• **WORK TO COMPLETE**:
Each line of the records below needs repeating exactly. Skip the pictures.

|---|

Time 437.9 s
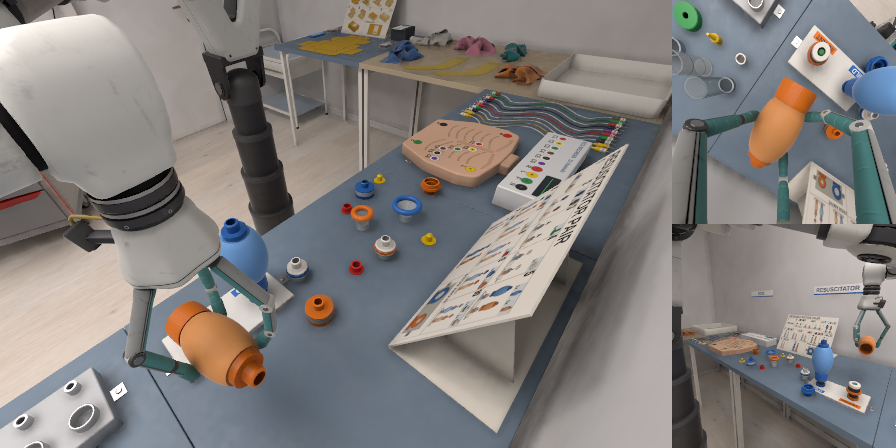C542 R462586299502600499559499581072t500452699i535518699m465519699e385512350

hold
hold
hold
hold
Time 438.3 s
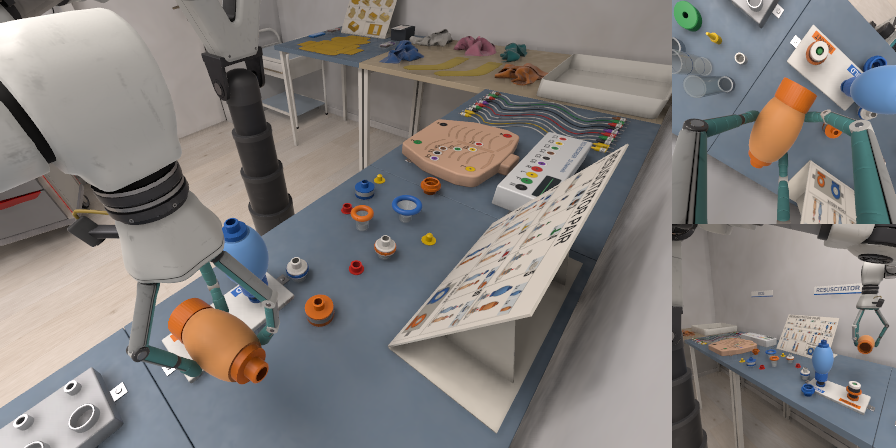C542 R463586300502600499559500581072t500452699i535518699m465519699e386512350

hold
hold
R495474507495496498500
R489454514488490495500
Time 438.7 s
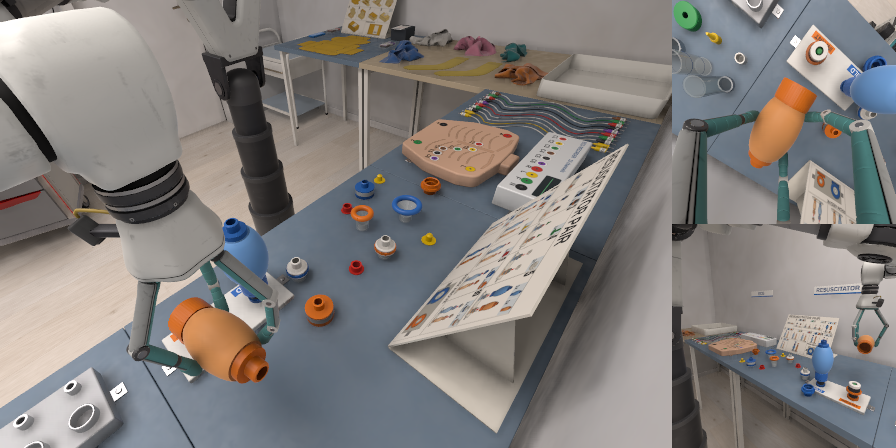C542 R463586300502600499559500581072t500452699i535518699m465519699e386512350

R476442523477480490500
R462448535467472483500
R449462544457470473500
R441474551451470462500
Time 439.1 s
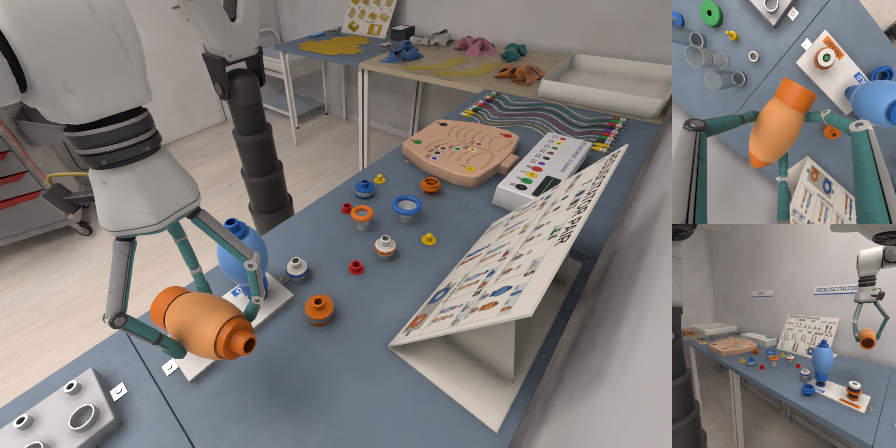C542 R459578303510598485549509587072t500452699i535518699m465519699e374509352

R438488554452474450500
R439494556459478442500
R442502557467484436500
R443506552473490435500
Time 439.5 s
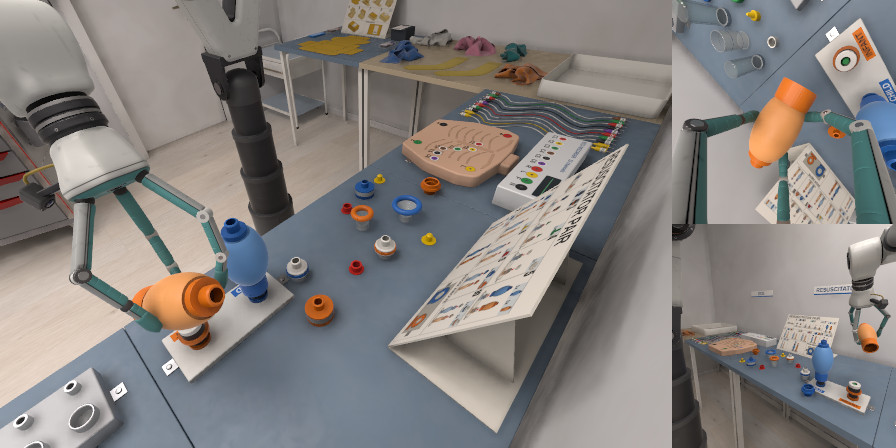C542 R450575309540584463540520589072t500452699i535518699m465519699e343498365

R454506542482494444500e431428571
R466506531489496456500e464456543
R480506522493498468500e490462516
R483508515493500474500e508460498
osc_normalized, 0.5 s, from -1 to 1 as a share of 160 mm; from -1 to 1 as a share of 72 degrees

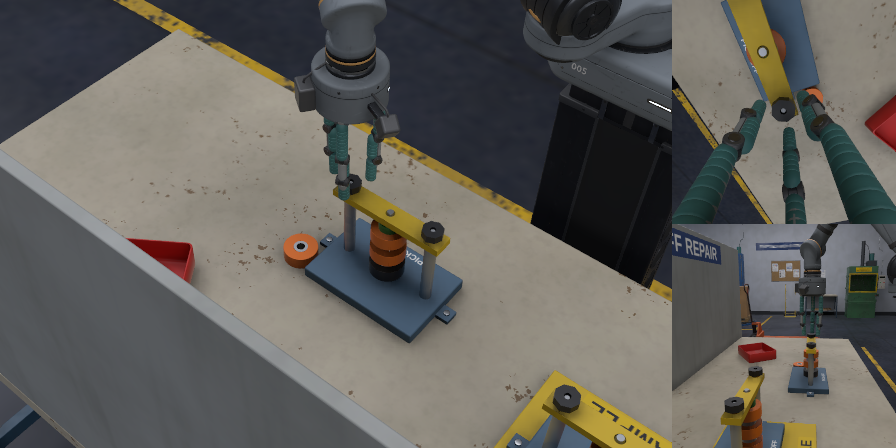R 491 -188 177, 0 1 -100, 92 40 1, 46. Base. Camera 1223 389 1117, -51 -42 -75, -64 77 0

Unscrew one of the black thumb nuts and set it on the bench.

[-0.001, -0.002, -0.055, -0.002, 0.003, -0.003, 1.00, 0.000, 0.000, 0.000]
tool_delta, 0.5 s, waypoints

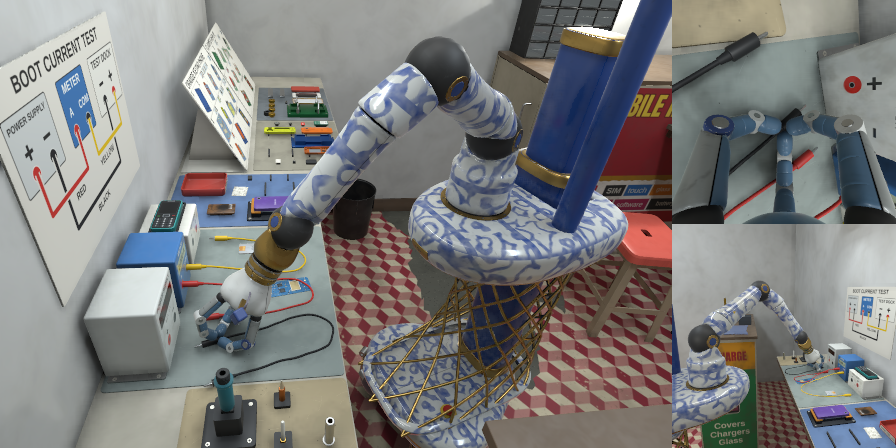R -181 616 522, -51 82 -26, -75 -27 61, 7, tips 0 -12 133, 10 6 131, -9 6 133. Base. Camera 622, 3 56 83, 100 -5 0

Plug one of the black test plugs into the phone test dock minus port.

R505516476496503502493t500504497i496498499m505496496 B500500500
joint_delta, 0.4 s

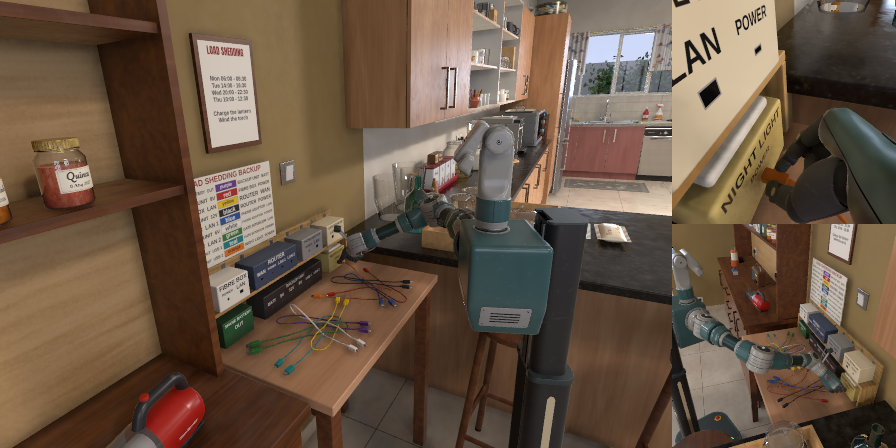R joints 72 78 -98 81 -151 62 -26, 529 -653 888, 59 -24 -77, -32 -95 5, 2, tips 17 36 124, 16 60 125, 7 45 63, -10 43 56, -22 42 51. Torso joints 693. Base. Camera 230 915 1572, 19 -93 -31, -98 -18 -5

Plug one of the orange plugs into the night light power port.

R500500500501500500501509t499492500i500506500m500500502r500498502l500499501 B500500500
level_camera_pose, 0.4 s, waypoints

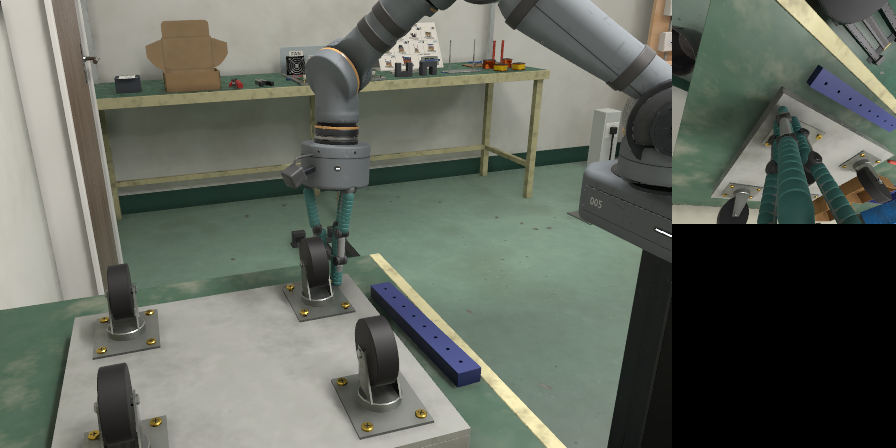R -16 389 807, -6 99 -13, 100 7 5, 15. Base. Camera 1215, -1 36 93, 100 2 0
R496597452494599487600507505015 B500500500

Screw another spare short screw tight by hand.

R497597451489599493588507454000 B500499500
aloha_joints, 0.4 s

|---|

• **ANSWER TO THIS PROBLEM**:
Time 437.9 s
C542 R462586299502600499559499581072t500452699i535518699m465519699e385512350

hold
hold
hold
hold
Time 438.3 s
C542 R463586300502600499559500581072t500452699i535518699m465519699e386512350

hold
hold
R495474507495496498500
R489454514488490495500
Time 438.7 s
C542 R463586300502600499559500581072t500452699i535518699m465519699e386512350

R476442523477480490500
R462448535467472483500
R449462544457470473500
R441474551451470462500
Time 439.1 s
C542 R459578303510598485549509587072t500452699i535518699m465519699e374509352

R438488554452474450500
R439494556459478442500
R442502557467484436500
R443506552473490435500
Time 439.5 s
C542 R450575309540584463540520589072t500452699i535518699m465519699e343498365

R454506542482494444500e431428571
R466506531489496456500e464456543
R480506522493498468500e490462516
R483508515493500474500e508460498
osc_normalized, 0.5 s, from -1 to 1 as a share of 160 mm; from -1 to 1 as a share of 72 degrees

R 491 -188 177, 0 1 -100, 92 40 1, 46. Base. Camera 1223 389 1117, -51 -42 -75, -64 77 0

Unscrew one of the black thumb nuts and set it on the bench.

[-0.001, -0.002, -0.055, -0.002, 0.003, -0.003, 1.00, 0.000, 0.000, 0.000]
tool_delta, 0.5 s, waypoints

R -181 616 522, -51 82 -26, -75 -27 61, 7, tips 0 -12 133, 10 6 131, -9 6 133. Base. Camera 622, 3 56 83, 100 -5 0

Plug one of the black test plugs into the phone test dock minus port.

R505516476496503502493t500504497i496498499m505496496 B500500500
joint_delta, 0.4 s

R joints 72 78 -98 81 -151 62 -26, 529 -653 888, 59 -24 -77, -32 -95 5, 2, tips 17 36 124, 16 60 125, 7 45 63, -10 43 56, -22 42 51. Torso joints 693. Base. Camera 230 915 1572, 19 -93 -31, -98 -18 -5

Plug one of the orange plugs into the night light power port.

R500500500501500500501509t499492500i500506500m500500502r500498502l500499501 B500500500
level_camera_pose, 0.4 s, waypoints

R -16 389 807, -6 99 -13, 100 7 5, 15. Base. Camera 1215, -1 36 93, 100 2 0
R496597452494599487600507505015 B500500500

Screw another spare short screw tight by hand.

R497597451489599493588507454000 B500499500
aloha_joints, 0.4 s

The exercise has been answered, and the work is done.